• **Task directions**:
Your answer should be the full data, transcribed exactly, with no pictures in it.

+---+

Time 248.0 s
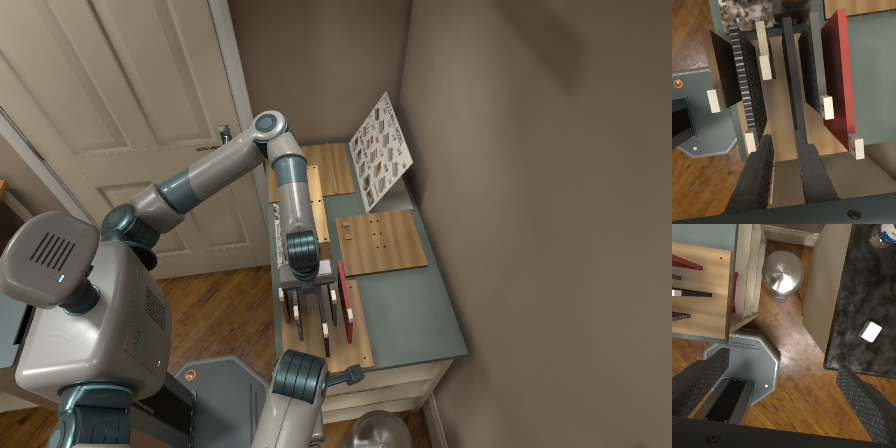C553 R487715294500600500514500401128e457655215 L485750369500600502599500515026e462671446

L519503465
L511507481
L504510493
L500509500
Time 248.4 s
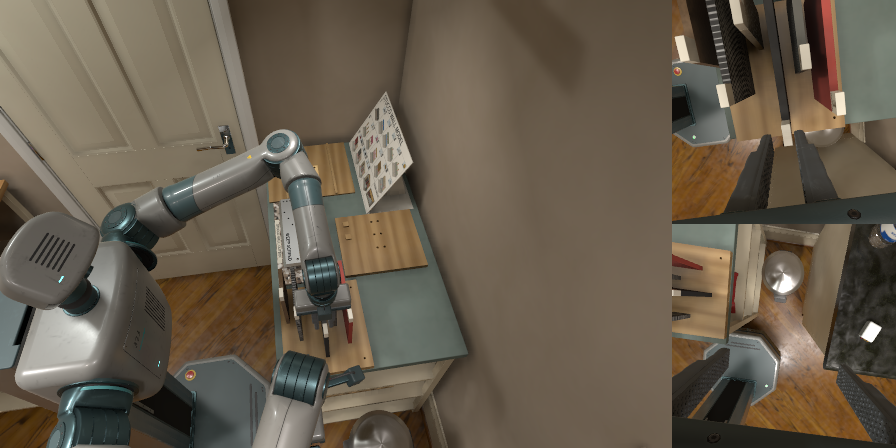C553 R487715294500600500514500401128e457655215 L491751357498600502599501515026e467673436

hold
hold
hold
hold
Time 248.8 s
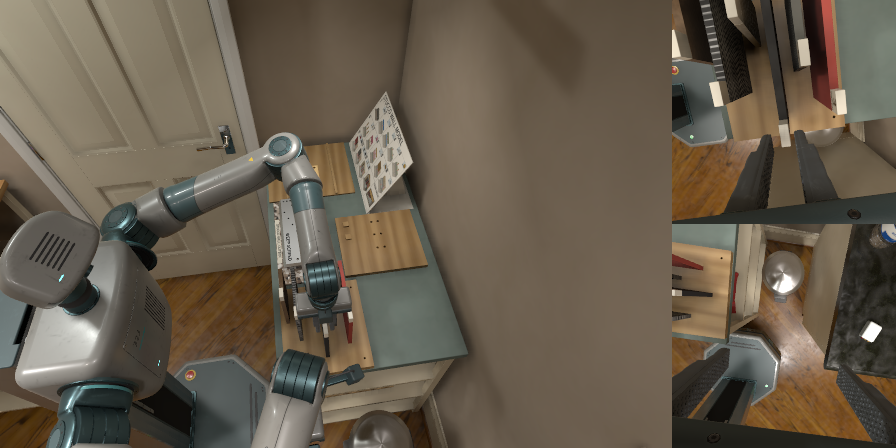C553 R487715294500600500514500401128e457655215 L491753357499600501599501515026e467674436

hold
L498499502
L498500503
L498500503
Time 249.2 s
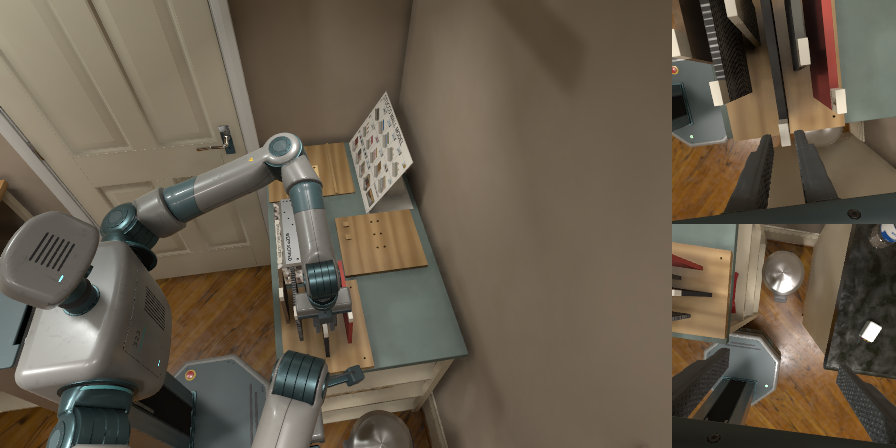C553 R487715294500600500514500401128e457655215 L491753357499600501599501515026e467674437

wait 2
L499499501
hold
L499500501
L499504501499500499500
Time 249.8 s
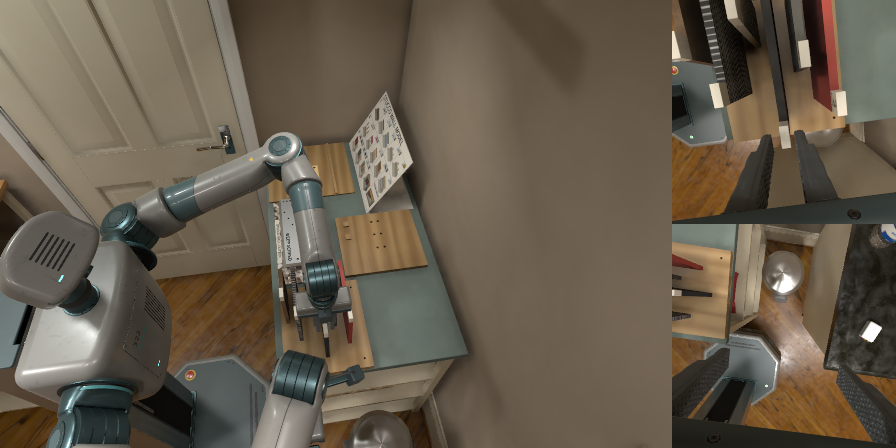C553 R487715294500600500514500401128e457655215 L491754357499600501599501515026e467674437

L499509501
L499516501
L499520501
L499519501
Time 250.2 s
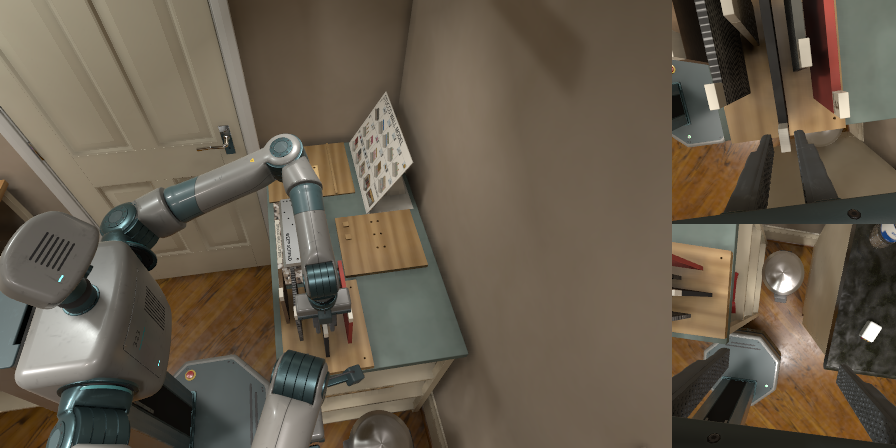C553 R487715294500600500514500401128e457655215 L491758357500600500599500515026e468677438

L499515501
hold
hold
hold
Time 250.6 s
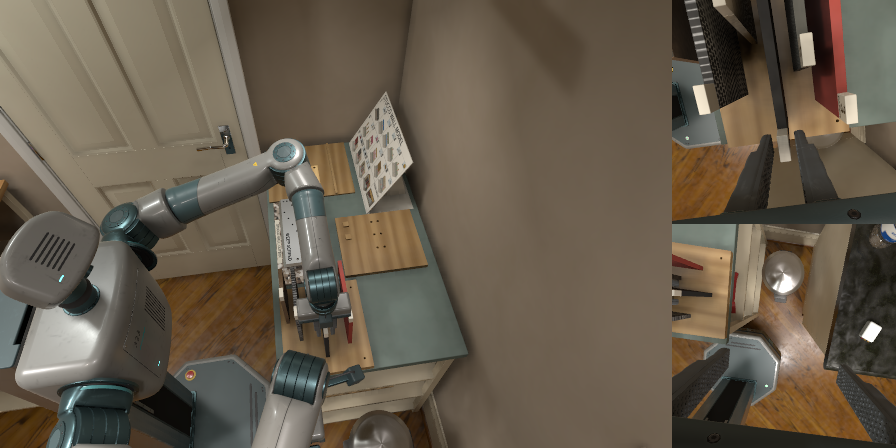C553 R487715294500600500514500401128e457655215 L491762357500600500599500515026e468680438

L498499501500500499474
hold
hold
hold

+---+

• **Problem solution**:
Time 248.0 s
C553 R487715294500600500514500401128e457655215 L485750369500600502599500515026e462671446

L519503465
L511507481
L504510493
L500509500
Time 248.4 s
C553 R487715294500600500514500401128e457655215 L491751357498600502599501515026e467673436

hold
hold
hold
hold
Time 248.8 s
C553 R487715294500600500514500401128e457655215 L491753357499600501599501515026e467674436

hold
L498499502
L498500503
L498500503
Time 249.2 s
C553 R487715294500600500514500401128e457655215 L491753357499600501599501515026e467674437

wait 2
L499499501
hold
L499500501
L499504501499500499500
Time 249.8 s
C553 R487715294500600500514500401128e457655215 L491754357499600501599501515026e467674437

L499509501
L499516501
L499520501
L499519501
Time 250.2 s
C553 R487715294500600500514500401128e457655215 L491758357500600500599500515026e468677438

L499515501
hold
hold
hold
Time 250.6 s
C553 R487715294500600500514500401128e457655215 L491762357500600500599500515026e468680438

L498499501500500499474
hold
hold
hold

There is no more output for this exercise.